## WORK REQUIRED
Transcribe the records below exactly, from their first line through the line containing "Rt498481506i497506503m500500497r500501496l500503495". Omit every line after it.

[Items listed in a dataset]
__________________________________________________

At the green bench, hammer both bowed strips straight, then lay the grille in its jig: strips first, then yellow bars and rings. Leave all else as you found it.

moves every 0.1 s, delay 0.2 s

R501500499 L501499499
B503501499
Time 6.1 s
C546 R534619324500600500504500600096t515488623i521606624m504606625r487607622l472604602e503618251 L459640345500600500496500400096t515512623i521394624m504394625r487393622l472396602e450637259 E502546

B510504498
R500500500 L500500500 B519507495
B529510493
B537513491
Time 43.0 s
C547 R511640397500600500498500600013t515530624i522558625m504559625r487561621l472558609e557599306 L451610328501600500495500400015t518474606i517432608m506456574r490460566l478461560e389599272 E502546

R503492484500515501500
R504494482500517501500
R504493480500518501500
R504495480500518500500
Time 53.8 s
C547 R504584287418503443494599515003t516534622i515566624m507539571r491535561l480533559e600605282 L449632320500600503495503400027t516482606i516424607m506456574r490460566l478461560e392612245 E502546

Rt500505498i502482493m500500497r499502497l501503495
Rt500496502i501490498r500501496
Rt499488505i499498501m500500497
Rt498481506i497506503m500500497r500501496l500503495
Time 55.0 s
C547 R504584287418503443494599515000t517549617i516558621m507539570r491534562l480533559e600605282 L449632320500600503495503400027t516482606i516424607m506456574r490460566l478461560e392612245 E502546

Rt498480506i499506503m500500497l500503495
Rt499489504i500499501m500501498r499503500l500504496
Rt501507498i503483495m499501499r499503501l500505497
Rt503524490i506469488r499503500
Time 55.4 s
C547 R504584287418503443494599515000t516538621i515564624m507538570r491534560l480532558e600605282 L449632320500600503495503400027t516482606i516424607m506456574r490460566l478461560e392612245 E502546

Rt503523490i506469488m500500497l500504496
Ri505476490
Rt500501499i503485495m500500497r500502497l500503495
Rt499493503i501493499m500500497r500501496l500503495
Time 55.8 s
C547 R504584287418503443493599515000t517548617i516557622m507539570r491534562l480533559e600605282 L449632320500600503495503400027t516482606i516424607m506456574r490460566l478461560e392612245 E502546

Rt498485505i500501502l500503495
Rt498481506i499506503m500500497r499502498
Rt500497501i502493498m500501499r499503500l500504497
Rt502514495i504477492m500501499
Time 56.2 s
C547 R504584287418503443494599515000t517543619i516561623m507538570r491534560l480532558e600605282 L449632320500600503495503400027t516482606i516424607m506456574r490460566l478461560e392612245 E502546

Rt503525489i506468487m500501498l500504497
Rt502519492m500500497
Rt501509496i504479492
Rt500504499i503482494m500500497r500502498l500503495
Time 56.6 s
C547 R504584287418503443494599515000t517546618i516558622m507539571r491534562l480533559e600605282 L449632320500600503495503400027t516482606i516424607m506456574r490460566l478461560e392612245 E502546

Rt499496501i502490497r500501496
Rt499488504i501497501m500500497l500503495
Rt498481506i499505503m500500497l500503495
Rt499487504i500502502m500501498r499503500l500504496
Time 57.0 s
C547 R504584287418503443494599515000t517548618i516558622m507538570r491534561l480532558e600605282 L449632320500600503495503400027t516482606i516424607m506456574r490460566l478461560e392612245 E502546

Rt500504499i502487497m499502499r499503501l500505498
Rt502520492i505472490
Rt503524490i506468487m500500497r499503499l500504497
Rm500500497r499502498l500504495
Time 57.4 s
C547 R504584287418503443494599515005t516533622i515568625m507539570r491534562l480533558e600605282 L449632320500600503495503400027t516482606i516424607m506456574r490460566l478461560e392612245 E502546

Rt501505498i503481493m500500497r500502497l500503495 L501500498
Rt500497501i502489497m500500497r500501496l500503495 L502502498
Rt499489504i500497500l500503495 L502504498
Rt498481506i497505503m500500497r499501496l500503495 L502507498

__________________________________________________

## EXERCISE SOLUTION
At the green bench, hammer both bowed strips straight, then lay the grille in its jig: strips first, then yellow bars and rings. Leave all else as you found it.

moves every 0.1 s, delay 0.2 s

R501500499 L501499499
B503501499
Time 6.1 s
C546 R534619324500600500504500600096t515488623i521606624m504606625r487607622l472604602e503618251 L459640345500600500496500400096t515512623i521394624m504394625r487393622l472396602e450637259 E502546

B510504498
R500500500 L500500500 B519507495
B529510493
B537513491
Time 43.0 s
C547 R511640397500600500498500600013t515530624i522558625m504559625r487561621l472558609e557599306 L451610328501600500495500400015t518474606i517432608m506456574r490460566l478461560e389599272 E502546

R503492484500515501500
R504494482500517501500
R504493480500518501500
R504495480500518500500
Time 53.8 s
C547 R504584287418503443494599515003t516534622i515566624m507539571r491535561l480533559e600605282 L449632320500600503495503400027t516482606i516424607m506456574r490460566l478461560e392612245 E502546

Rt500505498i502482493m500500497r499502497l501503495
Rt500496502i501490498r500501496
Rt499488505i499498501m500500497
Rt498481506i497506503m500500497r500501496l500503495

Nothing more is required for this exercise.